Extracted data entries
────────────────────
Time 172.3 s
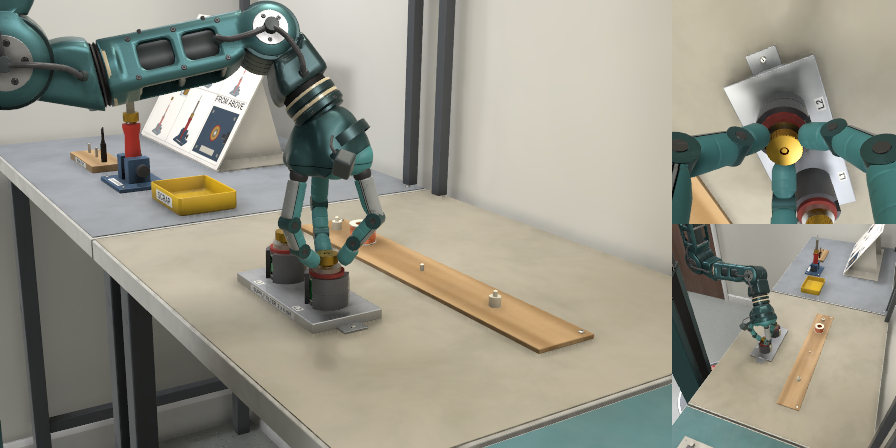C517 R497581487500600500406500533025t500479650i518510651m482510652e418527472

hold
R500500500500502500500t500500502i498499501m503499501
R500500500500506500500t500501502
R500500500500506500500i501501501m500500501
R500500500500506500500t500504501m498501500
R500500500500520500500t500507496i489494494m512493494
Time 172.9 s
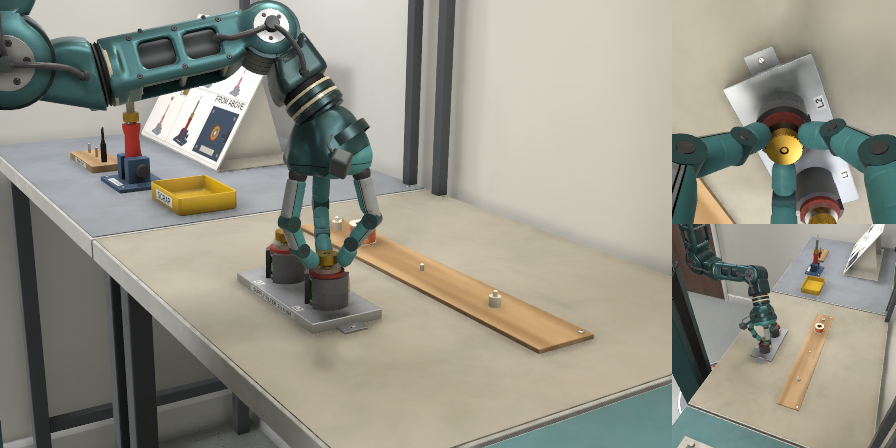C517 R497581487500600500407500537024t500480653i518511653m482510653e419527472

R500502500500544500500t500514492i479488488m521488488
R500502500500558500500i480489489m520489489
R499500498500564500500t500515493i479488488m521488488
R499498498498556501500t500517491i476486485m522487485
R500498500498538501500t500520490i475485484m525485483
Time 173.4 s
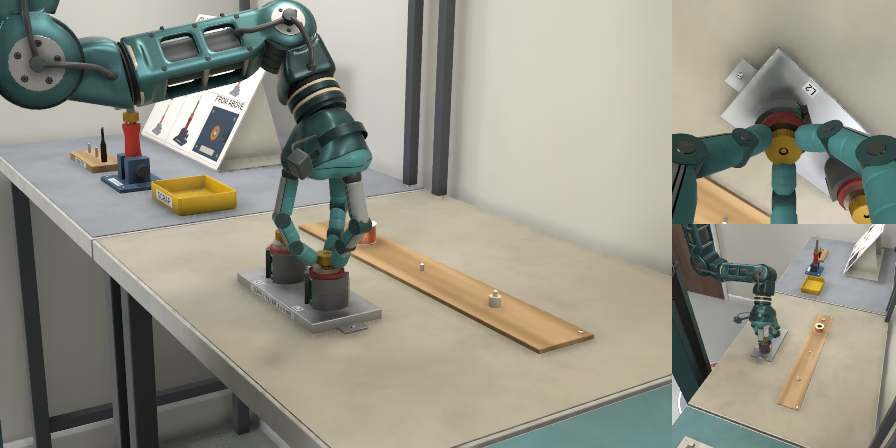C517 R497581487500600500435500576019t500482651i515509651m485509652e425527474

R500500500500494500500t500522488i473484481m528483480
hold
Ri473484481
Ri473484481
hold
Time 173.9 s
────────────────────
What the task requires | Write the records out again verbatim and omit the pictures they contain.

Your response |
Time 172.3 s
C517 R497581487500600500406500533025t500479650i518510651m482510652e418527472

hold
R500500500500502500500t500500502i498499501m503499501
R500500500500506500500t500501502
R500500500500506500500i501501501m500500501
R500500500500506500500t500504501m498501500
R500500500500520500500t500507496i489494494m512493494
Time 172.9 s
C517 R497581487500600500407500537024t500480653i518511653m482510653e419527472

R500502500500544500500t500514492i479488488m521488488
R500502500500558500500i480489489m520489489
R499500498500564500500t500515493i479488488m521488488
R499498498498556501500t500517491i476486485m522487485
R500498500498538501500t500520490i475485484m525485483
Time 173.4 s
C517 R497581487500600500435500576019t500482651i515509651m485509652e425527474

R500500500500494500500t500522488i473484481m528483480
hold
Ri473484481
Ri473484481
hold
Time 173.9 s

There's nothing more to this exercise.